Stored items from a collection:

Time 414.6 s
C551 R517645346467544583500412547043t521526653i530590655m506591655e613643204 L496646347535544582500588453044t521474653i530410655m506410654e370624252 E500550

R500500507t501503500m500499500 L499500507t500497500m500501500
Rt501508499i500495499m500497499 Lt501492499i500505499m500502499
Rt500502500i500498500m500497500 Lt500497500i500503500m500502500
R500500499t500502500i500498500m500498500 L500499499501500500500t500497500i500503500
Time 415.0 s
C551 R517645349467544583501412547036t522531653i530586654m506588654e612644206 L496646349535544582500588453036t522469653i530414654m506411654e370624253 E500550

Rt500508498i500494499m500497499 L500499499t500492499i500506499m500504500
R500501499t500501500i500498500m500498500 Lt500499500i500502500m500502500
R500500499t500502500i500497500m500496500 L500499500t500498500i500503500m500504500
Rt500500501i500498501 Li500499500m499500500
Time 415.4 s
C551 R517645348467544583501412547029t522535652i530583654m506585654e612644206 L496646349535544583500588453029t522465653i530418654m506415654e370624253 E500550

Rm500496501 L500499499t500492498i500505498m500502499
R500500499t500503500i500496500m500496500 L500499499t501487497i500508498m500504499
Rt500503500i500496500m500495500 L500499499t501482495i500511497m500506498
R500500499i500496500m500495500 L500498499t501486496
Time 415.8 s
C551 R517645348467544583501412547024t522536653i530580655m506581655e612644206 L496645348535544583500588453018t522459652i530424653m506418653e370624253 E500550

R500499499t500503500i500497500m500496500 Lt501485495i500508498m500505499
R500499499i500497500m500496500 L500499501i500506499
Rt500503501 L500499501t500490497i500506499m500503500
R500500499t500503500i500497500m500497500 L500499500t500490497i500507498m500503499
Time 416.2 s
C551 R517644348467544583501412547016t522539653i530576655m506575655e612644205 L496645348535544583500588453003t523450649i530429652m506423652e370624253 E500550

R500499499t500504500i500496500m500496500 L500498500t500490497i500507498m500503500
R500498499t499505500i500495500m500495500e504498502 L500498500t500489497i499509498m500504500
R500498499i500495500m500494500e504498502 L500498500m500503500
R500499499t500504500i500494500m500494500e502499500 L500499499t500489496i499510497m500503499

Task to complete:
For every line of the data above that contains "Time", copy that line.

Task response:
Time 414.6 s
Time 415.0 s
Time 415.4 s
Time 415.8 s
Time 416.2 s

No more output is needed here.